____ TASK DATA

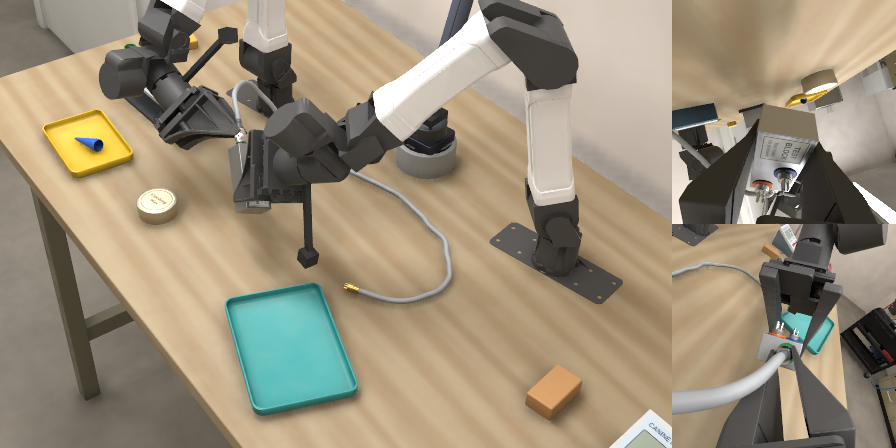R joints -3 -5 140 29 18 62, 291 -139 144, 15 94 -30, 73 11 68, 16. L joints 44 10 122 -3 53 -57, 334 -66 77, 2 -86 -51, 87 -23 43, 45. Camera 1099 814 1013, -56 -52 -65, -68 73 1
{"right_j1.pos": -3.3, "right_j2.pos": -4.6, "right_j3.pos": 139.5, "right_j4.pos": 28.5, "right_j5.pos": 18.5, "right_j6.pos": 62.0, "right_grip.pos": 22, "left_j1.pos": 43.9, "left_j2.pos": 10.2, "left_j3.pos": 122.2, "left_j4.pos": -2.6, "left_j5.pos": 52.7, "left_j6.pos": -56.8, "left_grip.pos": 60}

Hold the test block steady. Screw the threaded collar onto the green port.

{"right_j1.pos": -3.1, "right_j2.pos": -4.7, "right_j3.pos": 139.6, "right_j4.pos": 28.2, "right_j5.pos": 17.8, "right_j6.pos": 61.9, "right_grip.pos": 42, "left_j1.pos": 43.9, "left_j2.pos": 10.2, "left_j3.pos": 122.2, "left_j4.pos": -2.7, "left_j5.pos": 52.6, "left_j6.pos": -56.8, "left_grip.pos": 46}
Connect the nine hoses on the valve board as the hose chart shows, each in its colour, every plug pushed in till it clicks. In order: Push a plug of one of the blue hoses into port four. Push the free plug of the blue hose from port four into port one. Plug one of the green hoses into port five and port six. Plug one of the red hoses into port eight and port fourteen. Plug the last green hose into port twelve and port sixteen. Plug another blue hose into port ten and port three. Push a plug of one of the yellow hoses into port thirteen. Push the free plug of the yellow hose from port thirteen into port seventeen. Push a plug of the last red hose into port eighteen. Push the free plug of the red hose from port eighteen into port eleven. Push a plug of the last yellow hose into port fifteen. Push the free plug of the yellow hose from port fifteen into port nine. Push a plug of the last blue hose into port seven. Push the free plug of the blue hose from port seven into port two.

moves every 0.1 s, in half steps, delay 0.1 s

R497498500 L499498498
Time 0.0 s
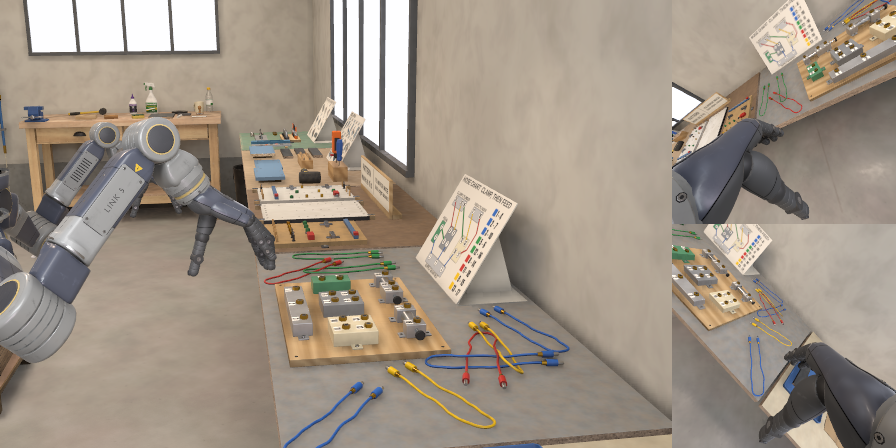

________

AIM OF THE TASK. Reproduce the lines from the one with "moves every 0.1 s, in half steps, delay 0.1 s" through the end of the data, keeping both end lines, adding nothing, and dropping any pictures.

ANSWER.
moves every 0.1 s, in half steps, delay 0.1 s

R497498500 L499498498
Time 0.0 s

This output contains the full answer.